I might have been a overzealous in my previous post about using Julia as the best way for parsing binary files in the most efficient, pleasant-to-use manner. I think I was also too eager to forgo using Python in my analysis due to slow looping. I'll save most of my reasons in switching from Julia to Python in another post, but I wanted to revisit how I parsed the WaveDump output files and do the same thing in Python. Mostly as a way for me to get back into writing posts but also to provide the stepping stone for the next post on switching languages.

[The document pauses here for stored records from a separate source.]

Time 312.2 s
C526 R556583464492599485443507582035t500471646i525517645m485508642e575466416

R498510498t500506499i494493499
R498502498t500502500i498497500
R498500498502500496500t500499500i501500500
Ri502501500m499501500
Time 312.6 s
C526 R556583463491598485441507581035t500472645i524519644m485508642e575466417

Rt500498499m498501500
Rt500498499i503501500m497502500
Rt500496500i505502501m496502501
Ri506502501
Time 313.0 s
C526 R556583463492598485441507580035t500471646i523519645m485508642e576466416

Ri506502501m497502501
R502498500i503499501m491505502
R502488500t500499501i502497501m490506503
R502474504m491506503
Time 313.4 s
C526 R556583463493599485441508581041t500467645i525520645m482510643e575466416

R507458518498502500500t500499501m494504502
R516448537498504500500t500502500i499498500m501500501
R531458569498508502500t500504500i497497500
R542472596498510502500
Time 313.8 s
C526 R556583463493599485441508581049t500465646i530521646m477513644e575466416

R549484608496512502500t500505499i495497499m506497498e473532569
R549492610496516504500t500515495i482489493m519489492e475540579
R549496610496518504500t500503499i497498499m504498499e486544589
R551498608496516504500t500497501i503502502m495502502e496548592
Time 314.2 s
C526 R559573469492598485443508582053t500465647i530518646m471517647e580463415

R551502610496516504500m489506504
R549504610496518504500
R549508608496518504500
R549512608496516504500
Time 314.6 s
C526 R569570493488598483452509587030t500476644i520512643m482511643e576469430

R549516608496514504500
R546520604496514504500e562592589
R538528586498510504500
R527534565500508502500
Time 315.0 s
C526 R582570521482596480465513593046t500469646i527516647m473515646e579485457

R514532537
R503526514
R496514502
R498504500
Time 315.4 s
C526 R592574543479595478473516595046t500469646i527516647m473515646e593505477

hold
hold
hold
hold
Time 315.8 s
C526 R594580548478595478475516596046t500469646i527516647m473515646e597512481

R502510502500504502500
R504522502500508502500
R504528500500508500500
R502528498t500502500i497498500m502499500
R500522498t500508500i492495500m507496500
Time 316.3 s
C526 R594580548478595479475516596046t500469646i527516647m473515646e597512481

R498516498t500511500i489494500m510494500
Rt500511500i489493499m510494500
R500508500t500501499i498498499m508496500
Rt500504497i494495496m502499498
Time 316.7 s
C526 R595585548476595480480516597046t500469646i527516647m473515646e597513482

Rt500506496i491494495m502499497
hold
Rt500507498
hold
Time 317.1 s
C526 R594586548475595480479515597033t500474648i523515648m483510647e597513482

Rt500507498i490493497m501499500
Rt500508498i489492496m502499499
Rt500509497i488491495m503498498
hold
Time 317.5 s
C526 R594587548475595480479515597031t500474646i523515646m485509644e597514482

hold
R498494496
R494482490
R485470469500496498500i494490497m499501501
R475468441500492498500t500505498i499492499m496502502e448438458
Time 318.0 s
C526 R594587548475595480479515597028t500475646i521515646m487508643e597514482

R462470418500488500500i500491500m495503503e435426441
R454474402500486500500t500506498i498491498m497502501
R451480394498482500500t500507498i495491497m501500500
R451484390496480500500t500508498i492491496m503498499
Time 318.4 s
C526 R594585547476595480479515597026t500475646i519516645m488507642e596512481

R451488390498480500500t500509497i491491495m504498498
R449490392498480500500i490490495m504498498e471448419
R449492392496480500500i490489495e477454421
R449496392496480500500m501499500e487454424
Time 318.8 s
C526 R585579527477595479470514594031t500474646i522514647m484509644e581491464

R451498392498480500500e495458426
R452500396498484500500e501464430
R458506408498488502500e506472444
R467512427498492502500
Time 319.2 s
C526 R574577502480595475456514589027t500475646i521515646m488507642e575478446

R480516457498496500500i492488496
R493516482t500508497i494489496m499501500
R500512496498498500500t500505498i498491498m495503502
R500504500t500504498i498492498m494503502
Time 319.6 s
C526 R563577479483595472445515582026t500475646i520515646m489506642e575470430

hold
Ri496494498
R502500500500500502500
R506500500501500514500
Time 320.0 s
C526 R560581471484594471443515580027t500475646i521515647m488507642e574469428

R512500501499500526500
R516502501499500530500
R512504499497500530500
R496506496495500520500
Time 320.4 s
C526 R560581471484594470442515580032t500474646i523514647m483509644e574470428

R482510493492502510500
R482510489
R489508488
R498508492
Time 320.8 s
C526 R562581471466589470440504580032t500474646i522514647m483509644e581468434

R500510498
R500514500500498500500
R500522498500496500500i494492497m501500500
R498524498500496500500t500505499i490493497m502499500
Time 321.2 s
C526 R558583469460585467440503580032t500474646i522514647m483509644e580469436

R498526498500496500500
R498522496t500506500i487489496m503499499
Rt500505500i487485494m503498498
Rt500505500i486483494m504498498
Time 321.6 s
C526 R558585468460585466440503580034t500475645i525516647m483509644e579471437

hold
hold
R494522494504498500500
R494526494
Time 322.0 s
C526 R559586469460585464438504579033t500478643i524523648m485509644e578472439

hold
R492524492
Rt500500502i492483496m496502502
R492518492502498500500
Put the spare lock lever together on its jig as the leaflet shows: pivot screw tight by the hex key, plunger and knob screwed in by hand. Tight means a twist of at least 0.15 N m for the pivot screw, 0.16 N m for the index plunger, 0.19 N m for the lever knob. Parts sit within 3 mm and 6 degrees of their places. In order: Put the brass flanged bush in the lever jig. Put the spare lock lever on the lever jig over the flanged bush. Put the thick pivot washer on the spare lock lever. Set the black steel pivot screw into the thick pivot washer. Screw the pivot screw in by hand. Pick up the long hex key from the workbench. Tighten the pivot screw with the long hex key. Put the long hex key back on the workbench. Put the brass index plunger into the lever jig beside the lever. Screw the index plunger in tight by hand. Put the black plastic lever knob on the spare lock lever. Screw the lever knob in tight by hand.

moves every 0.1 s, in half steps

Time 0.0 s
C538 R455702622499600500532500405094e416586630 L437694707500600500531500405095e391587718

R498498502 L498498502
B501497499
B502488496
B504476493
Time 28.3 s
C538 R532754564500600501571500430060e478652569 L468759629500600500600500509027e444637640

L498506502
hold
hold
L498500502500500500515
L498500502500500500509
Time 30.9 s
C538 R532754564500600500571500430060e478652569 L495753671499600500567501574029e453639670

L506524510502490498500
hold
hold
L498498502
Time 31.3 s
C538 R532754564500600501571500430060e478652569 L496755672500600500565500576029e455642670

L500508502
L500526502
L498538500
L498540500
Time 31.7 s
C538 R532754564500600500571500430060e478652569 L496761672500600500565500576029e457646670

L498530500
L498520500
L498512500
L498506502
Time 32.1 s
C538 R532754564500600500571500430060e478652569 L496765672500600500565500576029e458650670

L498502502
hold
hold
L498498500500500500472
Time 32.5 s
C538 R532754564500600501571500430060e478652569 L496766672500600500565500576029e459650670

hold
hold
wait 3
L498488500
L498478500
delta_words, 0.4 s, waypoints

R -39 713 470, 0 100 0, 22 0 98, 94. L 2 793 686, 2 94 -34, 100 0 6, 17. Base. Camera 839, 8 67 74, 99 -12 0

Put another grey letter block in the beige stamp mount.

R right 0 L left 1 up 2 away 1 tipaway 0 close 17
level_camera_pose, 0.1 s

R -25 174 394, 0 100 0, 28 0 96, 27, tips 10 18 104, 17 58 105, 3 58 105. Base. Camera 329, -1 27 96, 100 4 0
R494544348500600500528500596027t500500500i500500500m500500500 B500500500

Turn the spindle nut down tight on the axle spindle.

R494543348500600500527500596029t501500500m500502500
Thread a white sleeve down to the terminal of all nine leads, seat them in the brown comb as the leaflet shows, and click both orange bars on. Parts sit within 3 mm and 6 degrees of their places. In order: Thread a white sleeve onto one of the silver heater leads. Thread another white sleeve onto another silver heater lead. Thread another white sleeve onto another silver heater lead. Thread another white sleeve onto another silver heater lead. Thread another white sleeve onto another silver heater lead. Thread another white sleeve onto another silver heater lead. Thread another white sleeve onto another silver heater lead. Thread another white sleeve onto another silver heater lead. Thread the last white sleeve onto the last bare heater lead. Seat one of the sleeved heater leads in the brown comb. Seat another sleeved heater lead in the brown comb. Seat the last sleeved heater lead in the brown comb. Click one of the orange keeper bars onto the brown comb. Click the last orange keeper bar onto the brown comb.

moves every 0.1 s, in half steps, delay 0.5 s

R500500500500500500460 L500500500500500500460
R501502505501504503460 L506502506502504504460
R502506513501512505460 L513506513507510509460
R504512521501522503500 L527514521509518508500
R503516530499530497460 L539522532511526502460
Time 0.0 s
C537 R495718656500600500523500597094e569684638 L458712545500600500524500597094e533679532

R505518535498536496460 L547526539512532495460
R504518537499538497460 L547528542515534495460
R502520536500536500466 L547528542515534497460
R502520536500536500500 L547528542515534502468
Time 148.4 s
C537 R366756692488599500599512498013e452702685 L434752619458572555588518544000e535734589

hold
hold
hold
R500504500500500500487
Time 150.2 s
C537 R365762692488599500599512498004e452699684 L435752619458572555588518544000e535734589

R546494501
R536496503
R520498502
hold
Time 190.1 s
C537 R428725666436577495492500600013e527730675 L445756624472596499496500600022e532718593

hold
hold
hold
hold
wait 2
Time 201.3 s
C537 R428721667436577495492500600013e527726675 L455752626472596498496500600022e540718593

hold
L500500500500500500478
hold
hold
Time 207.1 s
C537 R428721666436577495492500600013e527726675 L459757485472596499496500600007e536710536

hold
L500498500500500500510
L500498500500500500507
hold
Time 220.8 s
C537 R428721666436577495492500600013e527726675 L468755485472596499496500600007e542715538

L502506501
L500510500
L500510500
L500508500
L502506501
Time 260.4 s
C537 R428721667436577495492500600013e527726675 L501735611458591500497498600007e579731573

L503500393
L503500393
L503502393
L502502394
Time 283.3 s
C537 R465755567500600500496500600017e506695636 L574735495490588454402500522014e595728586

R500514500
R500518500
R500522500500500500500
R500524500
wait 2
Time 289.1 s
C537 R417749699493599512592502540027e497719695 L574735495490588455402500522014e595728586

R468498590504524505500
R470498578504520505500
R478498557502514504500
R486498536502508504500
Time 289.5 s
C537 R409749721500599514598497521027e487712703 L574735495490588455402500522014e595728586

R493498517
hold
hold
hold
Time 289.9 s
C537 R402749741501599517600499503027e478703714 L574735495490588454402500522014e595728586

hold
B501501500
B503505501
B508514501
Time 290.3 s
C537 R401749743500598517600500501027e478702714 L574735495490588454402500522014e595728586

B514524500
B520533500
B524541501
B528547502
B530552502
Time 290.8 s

To recap WaveDump outputs binary files in a structure where the first six 32-bit values
constitute the header, giving information on the number of waveform samples coming next
and waveform number count. Then based on the header info we can read the next n
16-bit
values as the waveform ADC values. I looked at several different ways to accomplish this
in Python, one method using NumPy, another using the built-in module
struct
, but the one I found easiest to do this in was with the built-in module array
.
The code looks like
import array
import numpy as np
def read_binary_file_array(file_path):
with open(file_path, "rb") as binary_file:
header = array.array("I")
data = array.array("H")
while binary_file.peek() != b'':
header.fromfile(binary_file, 6)
data.fromfile(binary_file, 500)
return np.array(header).reshape(-1, 6), np.array(data).reshape(-1, 500)
The nice thing about the array
module is continuing to read into an already-created
array will just append the values, whereas the other two methods I tried you need to do
the appending yourself. I return as numpy
arrays and can reshape them into however
many waveforms were taken during the data run. There should be some more work done on
determining how long the waveforms are and making this function more general, but for the
current purpose I think it shows how easy it is to accompish this same task of reading
custom binary files in Python as it is in other languages.